2. In addition to all the non-Office products that compose its Business segment as mentioned above, the Server and Tools business (Windows Server, SQL Server) is profitable (30% margins) and growing revenues average of 15% for the last six years. Not monopoly, but a good business.”
Poster Mark Trefgarne also questioned the premise of Blodget’s win-lose equation:
“This ridiculous ‘if Google is winning, then we must be losing’ attitude is very dangerous for Microsoft. Just because Google is successful at search advertising does not mean that Microsoft is any going to be any worse off as a software company. The world still needs software and operating systems and that isn’t changing because someone else has found an equally lucrative market in a relatively unrelated area. Ballmer is dropping the ball on a huge, reliable and GROWING business, to chase after the shiny toy that another kid in the playground has. I just hope they realize this and get back to focussing on their core competencies.”
I asked a couple of other pundits to weigh in on Blodget’s premise.
“It’s silly to suggest it’s all some kind of zero-sum game, or to imply that Microsoft (unlike, e.g., Google…) is totally dependent on the financial vitality of a single product line,
Microsoft Office 2010,” said Peter O’Kelly, a researcher with the Burton Group.
Michael Cherry, an analyst with Directions on Microsoft, had some interesting observations, as well:
“Microsoft makes a lot of money licensing operating systems. Google makes no money licensing operating systems and has not yet eliminated the need for an OS. Additionally,
Windows 7 Pro, Google has not yet made the decision as to which OS a customer chooses irrelevant (that is the applications that the user wants to run are probably still running locally as opposed to running as a service, therefore the choice of applications still drives the decision as to which OS to use, although undoubtedly price is a factor too).So Microsoft will likely continue to make money licensing operating systems for some time.

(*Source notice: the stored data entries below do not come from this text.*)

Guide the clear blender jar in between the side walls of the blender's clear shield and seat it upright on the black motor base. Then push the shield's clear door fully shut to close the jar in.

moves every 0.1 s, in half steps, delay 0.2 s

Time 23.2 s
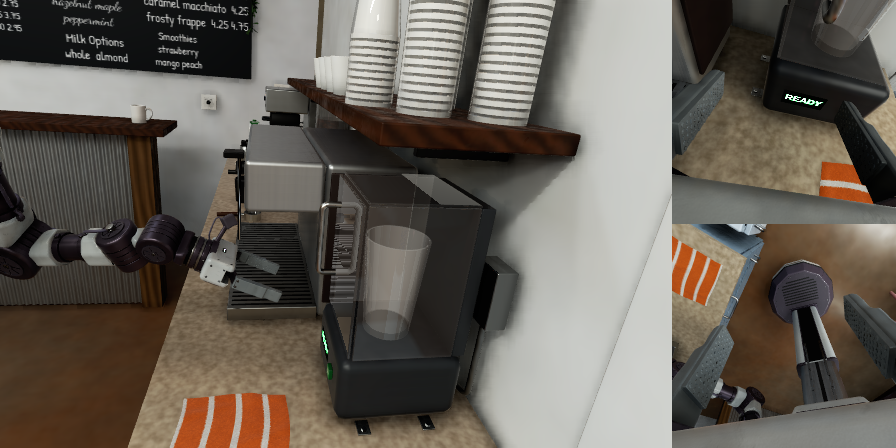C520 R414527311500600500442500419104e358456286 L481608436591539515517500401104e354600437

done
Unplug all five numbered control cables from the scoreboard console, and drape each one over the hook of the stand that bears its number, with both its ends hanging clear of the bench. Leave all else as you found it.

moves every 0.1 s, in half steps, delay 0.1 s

“Google makes a lot of money selling advertising. Microsoft makes considerably less money in advertising. I don’t know how customers decide how much money to spend on advertising or exactly where to spend it. It would seem that there is a pool of money to be spent on advertising and a number of places to spend that money: TV, Radio, Magazine and Newspaper ads, direct mail, etc. Google’s taking of the lion’s share of advertising dollars would appear to be a bigger threat to old media (TV,
Microsoft Office 2010 Key, Papers, Magazines) than Microsoft.
I am not an economist, but it seems to me that a the dollars spent on these items come from different places; that is the customer doesn’t think I have x dollars, do I buy an ad from Google or software from Microsoft? Instead they budget money for both, and then they spend it exactly where it makes sense (ads from Google or software from Microsoft).”
While it’s true that being able to capitalize on a monopoly can provide a company with a dependable revenue/profit stream from which to draw when attempting to kick-start other businesses, monopolies are not interchangeable. While the Windows monopoly is a lot older (and more established) than the Google one — and, because of that fact, closer to its potential end-of-life — it strikes me as also being harder to unseat. I don’t say this because I think the Windows monopoly is good for customers; I don’t.
But I do think Windows, both existing releases and new ones, are going to be on IT buyers’ shopping lists a lot longer than many Wall Street analysts, industry watchers and Web 2.0 advocates seem to believe.
Will Windows/Office or online search provide a deeper well from which Microsoft and Google, respectively, will be able to draw in the next year? Next few years?